A deep consumer recession will likely continue through mid 2009, according to Credit Suisse analyst Gary Balter.
"There are just too many factors working against the consumer, including lower employment, tight credit access, excess leverage, declining home prices and inflationary pressures in staples, to assume that spending will rebound anytime soon," he wrote in a research note Wednesday
Still, Credit Suisse upgraded Home Depot and Lowe's from "Neutral" to "Outperform" as well as companies such as AutoZone Inc., Dicks Sporting Goods Inc. and other retailers that have been hit hard recently and are likely to continue to see their earnings drop, saying the shares reflect the bad news, but offer longer-term earnings growth.
Shares of AutoZone Inc. were down $3.81, or more than 3 percent, in afternoon trading to $104.69. Shares of Dicks Sporting Goods were down $1.12, or more than 6 percent, to $16.86 in afternoon trading.

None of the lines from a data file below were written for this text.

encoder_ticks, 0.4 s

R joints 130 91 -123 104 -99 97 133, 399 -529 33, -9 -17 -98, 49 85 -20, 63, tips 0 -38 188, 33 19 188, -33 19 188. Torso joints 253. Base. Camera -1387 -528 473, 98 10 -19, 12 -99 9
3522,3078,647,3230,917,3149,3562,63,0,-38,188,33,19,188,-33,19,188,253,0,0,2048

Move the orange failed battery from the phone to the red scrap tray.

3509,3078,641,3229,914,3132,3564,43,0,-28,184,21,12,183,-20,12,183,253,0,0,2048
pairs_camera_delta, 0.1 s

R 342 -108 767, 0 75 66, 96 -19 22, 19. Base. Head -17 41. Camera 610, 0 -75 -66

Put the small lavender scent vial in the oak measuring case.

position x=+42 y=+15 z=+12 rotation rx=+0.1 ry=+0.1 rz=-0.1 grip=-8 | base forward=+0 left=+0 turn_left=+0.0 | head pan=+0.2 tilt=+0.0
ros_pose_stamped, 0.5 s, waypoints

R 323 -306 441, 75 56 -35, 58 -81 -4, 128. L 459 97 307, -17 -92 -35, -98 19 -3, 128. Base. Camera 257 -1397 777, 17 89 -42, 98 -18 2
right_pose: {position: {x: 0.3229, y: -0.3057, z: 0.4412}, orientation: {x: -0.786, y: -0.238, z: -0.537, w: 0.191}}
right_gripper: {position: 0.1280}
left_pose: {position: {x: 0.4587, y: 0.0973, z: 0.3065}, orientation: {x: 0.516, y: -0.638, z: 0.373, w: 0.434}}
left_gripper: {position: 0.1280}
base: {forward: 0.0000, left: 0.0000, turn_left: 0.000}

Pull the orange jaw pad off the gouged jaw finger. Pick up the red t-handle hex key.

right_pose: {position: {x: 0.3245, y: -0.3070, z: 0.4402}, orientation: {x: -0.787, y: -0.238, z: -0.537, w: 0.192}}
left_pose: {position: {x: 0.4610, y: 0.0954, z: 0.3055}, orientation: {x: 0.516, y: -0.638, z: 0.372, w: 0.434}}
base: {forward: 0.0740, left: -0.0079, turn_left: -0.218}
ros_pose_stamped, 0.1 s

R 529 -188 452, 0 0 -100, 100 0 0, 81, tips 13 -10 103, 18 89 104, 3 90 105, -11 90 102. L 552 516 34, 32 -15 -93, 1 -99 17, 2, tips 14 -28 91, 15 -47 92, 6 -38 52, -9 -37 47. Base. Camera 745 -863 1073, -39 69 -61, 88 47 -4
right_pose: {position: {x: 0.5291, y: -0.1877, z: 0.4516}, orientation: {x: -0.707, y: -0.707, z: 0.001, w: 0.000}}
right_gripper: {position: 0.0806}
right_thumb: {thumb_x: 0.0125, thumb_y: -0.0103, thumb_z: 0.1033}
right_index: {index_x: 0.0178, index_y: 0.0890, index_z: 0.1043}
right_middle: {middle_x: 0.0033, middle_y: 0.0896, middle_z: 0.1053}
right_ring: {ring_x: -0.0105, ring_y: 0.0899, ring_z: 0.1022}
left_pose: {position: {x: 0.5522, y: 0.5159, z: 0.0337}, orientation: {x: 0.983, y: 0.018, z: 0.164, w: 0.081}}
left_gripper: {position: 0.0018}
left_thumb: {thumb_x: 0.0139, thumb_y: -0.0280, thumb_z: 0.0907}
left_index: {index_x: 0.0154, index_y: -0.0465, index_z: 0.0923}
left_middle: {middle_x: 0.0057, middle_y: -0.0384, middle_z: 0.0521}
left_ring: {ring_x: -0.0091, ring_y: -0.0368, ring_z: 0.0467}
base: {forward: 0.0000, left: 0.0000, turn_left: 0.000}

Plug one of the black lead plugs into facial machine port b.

Overall, Credit Suisse wrote, the weakness in the retail sector will likely continue into 2009 if not beyond. Analysts said it "will lead to consolidation in the sector longer term, which we view as the first plus for the leading players in this segment since the overexpansion began in the early 2000s. While there should be nothing surprising from the above, to date, the market has not separated the winners from the losers."
Some of the companies that may lose out, either because they have debt or lack the positioning to gain share, could include Sears Holding Corp. and Borders Group Inc., the analysts said.
Shares of Sears were down $1.08 to $62.39 and shares of Borders were down 48 cents, or 10 percent to $4.08 in afternoon trading Wednesday.